When writing my previous post I silently hoped I was finished contributing more Erlang solutions to Tim Bray’s Wide Finder project. Tim already told me my code was running really well on his T5120, and yet in my last post, I nearly doubled the speed of that code, so I figured I was in good shape. But then Caoyuan Deng came up with something faster. He asked me to run it on my 8-core Linux box, and sure enough, it was fast, but didn’t seem to be using the CPU that well.
So, I thought some more about the problem. Last time I said I was using Boyer-Moore searching, but only sort of. This is because I was using Erlang function argument pattern matching, which proceeds forward, not backward as Boyer-Moore does. I couldn’t help but think that I could get more speed by doing that right.

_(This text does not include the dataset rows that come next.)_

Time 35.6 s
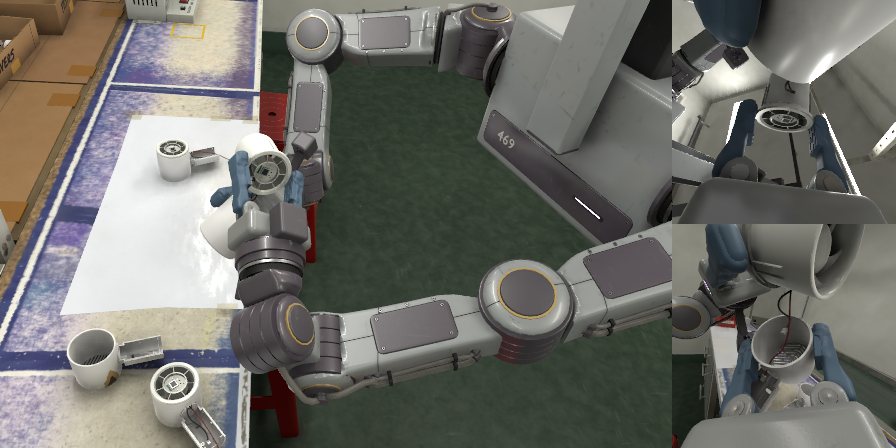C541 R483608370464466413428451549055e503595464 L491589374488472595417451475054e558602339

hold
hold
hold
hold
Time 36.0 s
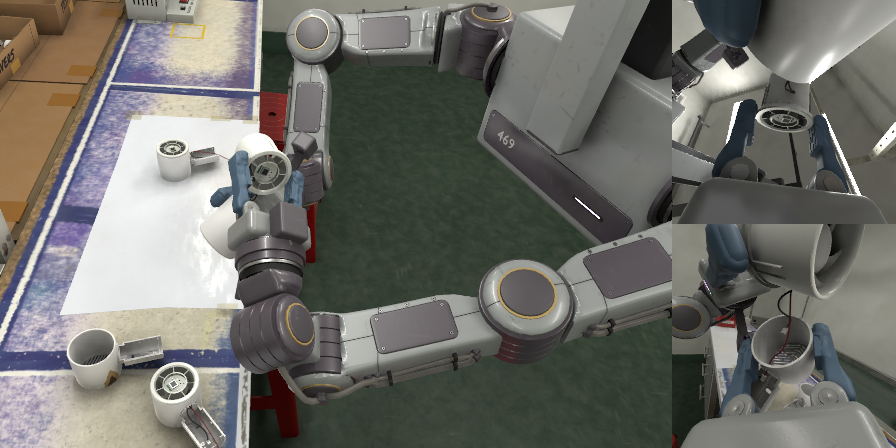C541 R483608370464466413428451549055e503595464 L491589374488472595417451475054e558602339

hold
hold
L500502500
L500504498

I was also concerned about the speed of reading the input file. Reading it in chunks seems like the obvious thing to do for such a large file (Tim’s sample dataset is 236140827 bytes). It turns out that reading in chunks can cumulatively take over a second using klacke’s
bfile module, but it takes only about a third of a second to read the whole thing into memory in one shot. By my measurements the
bfile module is noticeably faster at doing this than the Erlang
file:read_file/1. Even my Macbook Pro can read the whole dataset without significant trouble, so I imagine the T5120 can do it with ease.
So, I changed tactics:
- Read the whole dataset into an Erlang binary in one shot, then break it into chunks based on the number of schedulers that the Erlang system is using.
- Stop breaking chunks into smaller blocks at newline boundaries. This took too much time. Instead, just grab a block, search from the end to find the final newline, and then process it for pattern matches.

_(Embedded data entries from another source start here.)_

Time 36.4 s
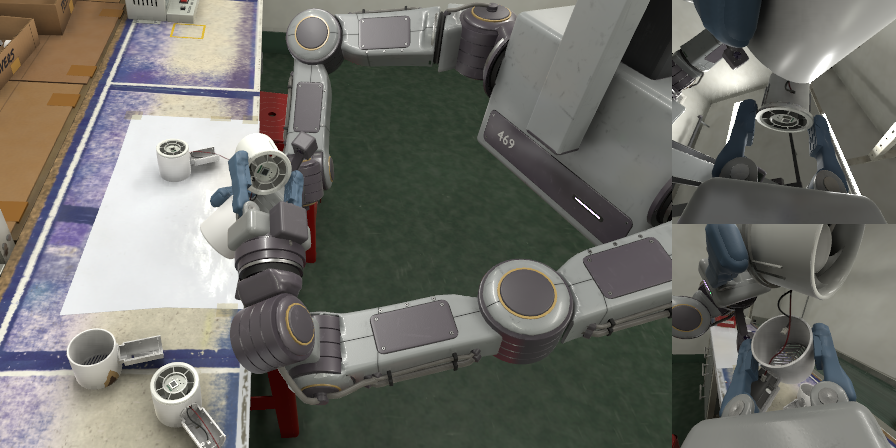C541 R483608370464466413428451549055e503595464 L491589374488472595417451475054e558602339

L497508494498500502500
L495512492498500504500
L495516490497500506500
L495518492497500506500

- Change the search module to do something much closer to Boyer-Moore regarding backwards searching, streamline the code that matches the variable portion of the search pattern, and be smarter about skipping ahead on failed matches.
- Balance the parallelized collection of match data by multiple independent processes against the creation of many small dictionaries that later require merging.
This new version reads the whole dataset, takes the first chunk, finds the final newline, then kicks off one process to collect matches and a separate process to find the matches. It then moves immediately onto the next block, doing the same thing again. What that means is the main process spends its time finding newlines and launching processes while other processes look for matches and collect them. At the end, the main process collects the collections, merges them, and prints out the top ten.
On my 8-core 2.33GHz Linux box with 8 GB of RAM:
$ time erl -smp -noshell -run tbray15 main o1000k.ap
At 4.124s, this is significantly faster than the 6.663s I saw with my previous version. The user time is 6x the elapsed time, so we’re using the cores well. What’s more, if you change the block size, which indirectly controls the number of Erlang processes that run, you can clearly see a pretty much linear speedup as more cores get used. Below is the output from a loop where the block size starts at the file size and then divides by two on each iteration (I’ve edited the output to make it more compact by flattening the
time output into three columns):
$ ((x=236140827)) ; while ((x>32768))
do echo $x
time erl -smp -noshell -run tbray15 main o1000k.ap $x >/dev/null
236140827: 0m38.072s, 0m52.159s, 0m3.984s
118070413: 0m18.294s, 0m37.922s, 0m4.571s
59035206: 0m11.374s, 0m36.694s, 0m9.098s
29517603: 0m4.598s, 0m27.825s, 0m2.180s
14758801: 0m4.225s, 0m26.237s, 0m2.134s
7379400: 0m4.181s, 0m25.779s, 0m1.873s
3689700: 0m4.124s, 0m25.124s, 0m1.916s
1844850: 0m4.149s, 0m24.931s, 0m1.969s
922425: 0m4.132s, 0m24.894s, 0m1.822s
461212: 0m4.170s, 0m24.588s, 0m2.026s
230606: 0m4.185s, 0m24.548s, 0m2.035s
115303: 0m4.215s, 0m24.755s, 0m2.025s
57651: 0m4.317s, 0m25.199s, 0m1.985s
The elapsed time between the top four entries show the multiple cores kicking in, essentially doubling the performance each time. Once we hit the 4 second range, performance gains are small but steady roughly down to a block size of 922425, but then they start to creep up again. My guess is that this is because smaller blocks mean more Erlang
dict instances being created to capture matches, and all those dictionaries then have to be merged to collect the final results. In the middle, where performance is best, the user time is roughly 6x the elapsed time as I already mentioned, which means that if Tim runs this on his T5120, he should see excellent performance there as well.